How biased I am

How biased I am

A few years ago, a foreign journalist who was on a visit to Istanbul called me, asking if we could have a cup of coffee together, and I accepted. Once we sat down, she said she was hoping to get an “objective view of Turkey” from me. “I am sorry,” I said in return. “There are probably no objective Turks in the world, but let me still try to do my best.” 

I must say the same thing about this very column you are reading right now. I have been writing here regularly since 2006, and despite being overtly opinionated, I have been honest about facts. In the big political war between the “Old Turkey” and the “New Turkey” — or the Kemalist establishment versus the AKP — I certainly supported the latter. The reason was not that I was paid by the Justice and Development Party (AKP) — or the Gülen Movement, the CIA, George Soros, or any other popular conspiracy-theory icon — but I really believed that the new Turkey would be better than the old one. Yet I never distorted facts or intentionally hid crucial ones.

One reason I am noting all this is a recent accusation laid against me by my column neighbor Burak Bekdil. In his recent piece titled “Turkey made us,” he accused me of making “pure propaganda,” and backed this claim up with a single example: my “imaginary link between Kemalism and, say, why there are honor killings.”

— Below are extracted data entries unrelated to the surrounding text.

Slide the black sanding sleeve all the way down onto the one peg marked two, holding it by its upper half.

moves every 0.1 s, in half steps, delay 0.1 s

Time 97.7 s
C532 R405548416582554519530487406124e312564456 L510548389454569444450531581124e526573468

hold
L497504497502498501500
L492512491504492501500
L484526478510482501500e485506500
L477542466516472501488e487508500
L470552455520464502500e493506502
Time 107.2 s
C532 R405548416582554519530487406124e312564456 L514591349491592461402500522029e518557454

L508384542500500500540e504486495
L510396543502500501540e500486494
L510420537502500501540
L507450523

However, that led me to suspect that “pure propaganda” was not what I did, but rather what I was targeted with. Because I never claimed any link between Kemalism and honor killings, which indeed would be a silly argument. (The only thing I have said about the matter was that honor killings result from “patriarchal codes of male domination, rather than Islamic norms.”)

So, unfortunately, Mr. Bekdil was not very factual on this particular point. Worse, this was not the first time. (For an example, see my piece, “Beware of the anti-AKP propaganda department,” published in these pages on Aug 26, 2011.) But I really do not want to turn this column into a boring you-said-this-I-said-that debate. So, let me just state a few points about how biased I am, and why that is the case, when it comes to interpreting Turkey.

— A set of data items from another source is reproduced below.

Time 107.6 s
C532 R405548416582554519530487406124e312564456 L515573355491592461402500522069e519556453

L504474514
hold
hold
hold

First, yes, I am very critical of Kemalism, Turkey’s official ideology. In fact, I respect Kemal Atatürk as a war hero, and appreciate a few of his reforms, such as the advances in women’s rights. However, I also believe that Kemalism, with its xenophobic nationalism, authoritarian secularism and cult of personality, has bred a very anti-democratic and illiberal state and society.

Secondly, I have sympathized with the AKP most for their unraveling of Kemalism. They have broken many taboos, ranging from the Kurdish issue to rights for non-Muslims, from Cyprus to the military’s dominance. The fact that they accomplished these liberal reforms as a post-Islamist party has made the AKP experience even more valuable for me, due to its significance for the Muslim world.

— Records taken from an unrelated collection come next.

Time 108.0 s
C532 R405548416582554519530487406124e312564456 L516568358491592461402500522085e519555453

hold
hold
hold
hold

Thirdly, unlike Mr. Bekdil, I see the effect of Kemalism not only in the self-proclaimed Kemalists, but also in some pro-AKP conservatives. The main pillar of Kemalism, Turkish nationalism, especially, which has been pumped by the state for decades, is a powerful force that wields a strong influence on the AKP as well. The AKP, in other words, is not free from nationalism; it is just relatively less nationalist.

Finally, it is true that the AKP has recently let its reformism wane, and focused on enjoying political power rather then constraining it. But this has hardly anything to do with their “Islamism;” it is just because power corrupts, and builds arrogance.